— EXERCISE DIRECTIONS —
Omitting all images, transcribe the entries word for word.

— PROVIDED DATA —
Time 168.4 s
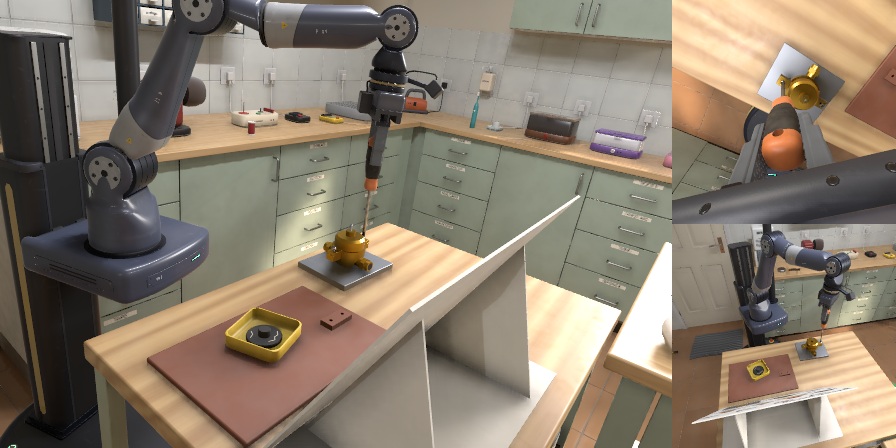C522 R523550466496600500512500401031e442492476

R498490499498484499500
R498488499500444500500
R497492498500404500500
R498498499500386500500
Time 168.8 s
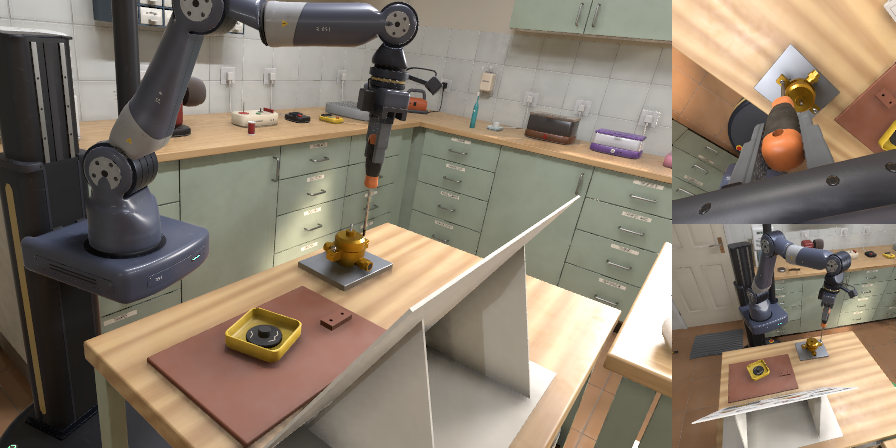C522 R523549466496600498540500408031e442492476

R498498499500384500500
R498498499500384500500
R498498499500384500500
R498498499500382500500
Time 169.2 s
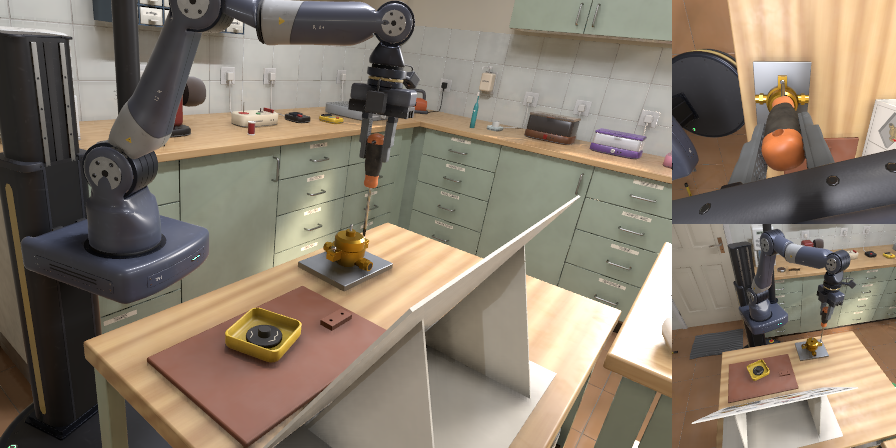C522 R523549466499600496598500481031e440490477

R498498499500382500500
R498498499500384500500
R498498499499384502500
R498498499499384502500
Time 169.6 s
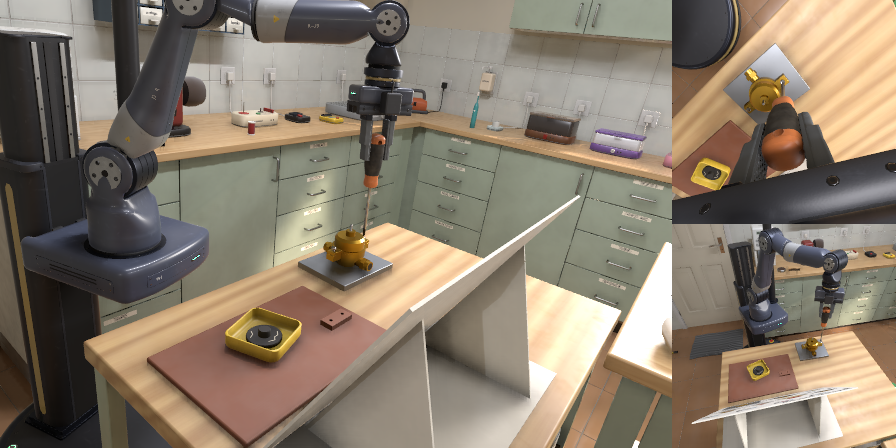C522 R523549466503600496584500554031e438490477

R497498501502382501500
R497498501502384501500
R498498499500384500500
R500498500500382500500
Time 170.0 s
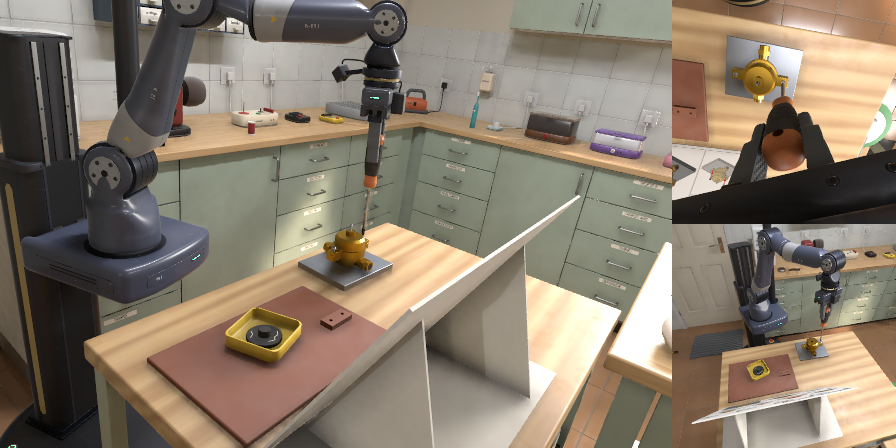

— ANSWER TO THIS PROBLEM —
Time 168.4 s
C522 R523550466496600500512500401031e442492476

R498490499498484499500
R498488499500444500500
R497492498500404500500
R498498499500386500500
Time 168.8 s
C522 R523549466496600498540500408031e442492476

R498498499500384500500
R498498499500384500500
R498498499500384500500
R498498499500382500500
Time 169.2 s
C522 R523549466499600496598500481031e440490477

R498498499500382500500
R498498499500384500500
R498498499499384502500
R498498499499384502500
Time 169.6 s
C522 R523549466503600496584500554031e438490477

R497498501502382501500
R497498501502384501500
R498498499500384500500
R500498500500382500500
Time 170.0 s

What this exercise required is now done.